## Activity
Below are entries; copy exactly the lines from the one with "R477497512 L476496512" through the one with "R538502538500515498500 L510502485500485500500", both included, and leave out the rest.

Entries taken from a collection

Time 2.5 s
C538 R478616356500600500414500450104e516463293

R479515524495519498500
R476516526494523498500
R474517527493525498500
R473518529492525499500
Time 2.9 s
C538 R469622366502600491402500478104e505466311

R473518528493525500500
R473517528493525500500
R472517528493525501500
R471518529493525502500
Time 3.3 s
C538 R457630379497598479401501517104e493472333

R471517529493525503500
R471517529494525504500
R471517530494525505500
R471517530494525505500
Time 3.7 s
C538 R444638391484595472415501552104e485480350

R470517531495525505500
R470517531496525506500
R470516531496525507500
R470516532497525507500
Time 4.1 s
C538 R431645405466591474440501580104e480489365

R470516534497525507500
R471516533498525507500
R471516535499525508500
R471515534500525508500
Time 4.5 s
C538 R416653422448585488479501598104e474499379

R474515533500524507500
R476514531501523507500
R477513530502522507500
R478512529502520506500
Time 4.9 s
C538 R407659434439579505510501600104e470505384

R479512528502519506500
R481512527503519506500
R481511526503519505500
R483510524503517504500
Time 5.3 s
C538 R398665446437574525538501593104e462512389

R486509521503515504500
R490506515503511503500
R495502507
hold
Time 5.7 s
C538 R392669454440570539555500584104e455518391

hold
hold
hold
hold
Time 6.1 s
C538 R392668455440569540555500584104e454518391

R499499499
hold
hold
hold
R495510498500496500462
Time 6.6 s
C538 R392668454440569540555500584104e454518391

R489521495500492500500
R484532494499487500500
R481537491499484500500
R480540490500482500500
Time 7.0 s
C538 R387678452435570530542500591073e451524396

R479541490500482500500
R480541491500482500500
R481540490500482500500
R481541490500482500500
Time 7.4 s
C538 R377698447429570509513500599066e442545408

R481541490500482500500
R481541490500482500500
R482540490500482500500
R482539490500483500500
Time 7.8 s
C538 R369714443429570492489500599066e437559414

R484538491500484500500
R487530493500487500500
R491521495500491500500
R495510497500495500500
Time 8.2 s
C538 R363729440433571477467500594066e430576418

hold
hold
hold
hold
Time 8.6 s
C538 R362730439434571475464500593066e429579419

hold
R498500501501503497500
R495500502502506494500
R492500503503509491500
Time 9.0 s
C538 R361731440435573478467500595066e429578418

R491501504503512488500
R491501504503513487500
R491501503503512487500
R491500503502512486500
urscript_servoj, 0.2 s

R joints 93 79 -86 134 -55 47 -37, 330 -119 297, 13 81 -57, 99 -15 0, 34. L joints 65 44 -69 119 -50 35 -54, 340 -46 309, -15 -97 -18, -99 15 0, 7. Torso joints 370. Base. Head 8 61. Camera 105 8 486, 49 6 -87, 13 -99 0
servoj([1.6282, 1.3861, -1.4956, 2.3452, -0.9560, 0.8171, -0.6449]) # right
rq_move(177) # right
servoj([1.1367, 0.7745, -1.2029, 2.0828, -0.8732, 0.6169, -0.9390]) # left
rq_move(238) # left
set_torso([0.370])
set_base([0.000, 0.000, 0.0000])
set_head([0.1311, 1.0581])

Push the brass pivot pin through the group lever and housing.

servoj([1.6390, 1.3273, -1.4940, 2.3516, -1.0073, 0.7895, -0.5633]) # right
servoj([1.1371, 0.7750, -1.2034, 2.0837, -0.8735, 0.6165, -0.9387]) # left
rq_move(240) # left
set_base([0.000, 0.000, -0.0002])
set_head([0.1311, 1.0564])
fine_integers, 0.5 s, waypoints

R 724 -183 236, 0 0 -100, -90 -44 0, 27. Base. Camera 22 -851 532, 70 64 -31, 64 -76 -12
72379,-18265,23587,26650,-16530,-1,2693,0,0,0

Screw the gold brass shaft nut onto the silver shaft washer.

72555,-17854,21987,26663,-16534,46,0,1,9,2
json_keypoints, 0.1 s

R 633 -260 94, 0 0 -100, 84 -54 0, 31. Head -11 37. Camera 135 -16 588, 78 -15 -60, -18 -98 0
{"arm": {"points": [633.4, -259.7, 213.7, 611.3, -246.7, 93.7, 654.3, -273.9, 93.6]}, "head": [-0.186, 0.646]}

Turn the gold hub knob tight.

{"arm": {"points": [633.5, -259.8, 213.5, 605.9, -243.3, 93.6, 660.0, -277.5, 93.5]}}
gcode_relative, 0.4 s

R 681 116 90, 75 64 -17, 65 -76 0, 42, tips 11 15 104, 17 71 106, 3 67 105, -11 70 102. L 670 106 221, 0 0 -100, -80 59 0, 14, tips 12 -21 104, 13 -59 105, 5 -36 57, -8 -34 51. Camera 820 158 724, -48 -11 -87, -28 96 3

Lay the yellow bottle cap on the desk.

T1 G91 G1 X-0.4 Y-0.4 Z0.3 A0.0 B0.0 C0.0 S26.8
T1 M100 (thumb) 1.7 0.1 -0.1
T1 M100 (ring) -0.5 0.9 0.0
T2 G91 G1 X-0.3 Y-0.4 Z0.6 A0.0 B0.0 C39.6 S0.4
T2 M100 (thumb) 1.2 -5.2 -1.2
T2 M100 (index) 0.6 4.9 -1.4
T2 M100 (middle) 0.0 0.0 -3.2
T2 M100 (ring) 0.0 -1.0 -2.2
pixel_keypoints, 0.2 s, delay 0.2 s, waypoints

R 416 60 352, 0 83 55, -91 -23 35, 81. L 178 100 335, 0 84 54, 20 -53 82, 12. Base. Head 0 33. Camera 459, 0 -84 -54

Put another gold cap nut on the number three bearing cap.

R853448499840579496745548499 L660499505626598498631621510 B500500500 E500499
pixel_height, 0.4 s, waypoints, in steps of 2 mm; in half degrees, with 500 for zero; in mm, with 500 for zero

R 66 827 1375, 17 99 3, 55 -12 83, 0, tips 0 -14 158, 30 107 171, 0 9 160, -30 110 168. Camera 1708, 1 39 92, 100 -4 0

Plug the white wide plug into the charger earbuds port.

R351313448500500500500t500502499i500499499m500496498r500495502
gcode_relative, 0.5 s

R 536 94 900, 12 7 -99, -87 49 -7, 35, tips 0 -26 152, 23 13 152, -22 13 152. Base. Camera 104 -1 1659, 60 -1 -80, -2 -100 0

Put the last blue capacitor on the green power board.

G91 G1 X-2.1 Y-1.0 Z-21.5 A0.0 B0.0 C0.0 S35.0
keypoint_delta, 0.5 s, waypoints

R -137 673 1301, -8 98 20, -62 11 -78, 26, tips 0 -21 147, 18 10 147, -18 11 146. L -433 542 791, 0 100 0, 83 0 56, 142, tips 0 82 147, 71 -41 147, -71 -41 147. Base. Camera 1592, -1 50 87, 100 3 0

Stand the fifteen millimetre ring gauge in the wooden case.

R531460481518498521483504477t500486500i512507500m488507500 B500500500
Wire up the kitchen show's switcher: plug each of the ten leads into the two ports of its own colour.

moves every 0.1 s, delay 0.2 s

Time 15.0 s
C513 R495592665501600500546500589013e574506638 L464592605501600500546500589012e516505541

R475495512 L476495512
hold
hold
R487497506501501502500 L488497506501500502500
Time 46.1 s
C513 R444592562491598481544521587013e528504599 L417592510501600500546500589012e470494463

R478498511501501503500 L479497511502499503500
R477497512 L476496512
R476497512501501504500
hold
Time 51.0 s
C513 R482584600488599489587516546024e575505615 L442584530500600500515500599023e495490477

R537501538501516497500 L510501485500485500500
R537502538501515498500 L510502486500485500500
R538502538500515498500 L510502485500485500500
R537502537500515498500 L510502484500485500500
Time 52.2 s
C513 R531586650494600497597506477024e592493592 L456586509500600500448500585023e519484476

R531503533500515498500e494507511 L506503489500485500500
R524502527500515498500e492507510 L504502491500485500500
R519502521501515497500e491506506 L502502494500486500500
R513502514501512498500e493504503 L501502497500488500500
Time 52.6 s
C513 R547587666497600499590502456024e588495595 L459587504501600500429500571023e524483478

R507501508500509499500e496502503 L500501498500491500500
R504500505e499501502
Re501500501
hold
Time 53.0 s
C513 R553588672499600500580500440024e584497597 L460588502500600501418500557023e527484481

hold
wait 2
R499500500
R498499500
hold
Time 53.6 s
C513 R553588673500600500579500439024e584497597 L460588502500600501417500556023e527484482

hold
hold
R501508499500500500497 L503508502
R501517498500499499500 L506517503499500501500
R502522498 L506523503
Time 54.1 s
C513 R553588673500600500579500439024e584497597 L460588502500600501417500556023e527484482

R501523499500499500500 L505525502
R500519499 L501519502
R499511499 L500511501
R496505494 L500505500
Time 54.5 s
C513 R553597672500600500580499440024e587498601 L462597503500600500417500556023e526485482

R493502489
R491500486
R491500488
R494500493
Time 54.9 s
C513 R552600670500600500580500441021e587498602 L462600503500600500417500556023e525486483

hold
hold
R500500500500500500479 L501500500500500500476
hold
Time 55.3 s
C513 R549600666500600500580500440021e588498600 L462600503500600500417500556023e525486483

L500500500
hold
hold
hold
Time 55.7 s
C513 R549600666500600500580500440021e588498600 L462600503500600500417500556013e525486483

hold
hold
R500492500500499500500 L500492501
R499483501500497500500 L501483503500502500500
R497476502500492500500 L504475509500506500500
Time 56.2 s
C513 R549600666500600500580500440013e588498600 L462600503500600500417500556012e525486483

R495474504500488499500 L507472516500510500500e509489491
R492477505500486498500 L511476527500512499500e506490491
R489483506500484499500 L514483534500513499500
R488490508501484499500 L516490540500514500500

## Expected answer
R477497512 L476496512
R476497512501501504500
hold
Time 51.0 s
C513 R482584600488599489587516546024e575505615 L442584530500600500515500599023e495490477

R537501538501516497500 L510501485500485500500
R537502538501515498500 L510502486500485500500
R538502538500515498500 L510502485500485500500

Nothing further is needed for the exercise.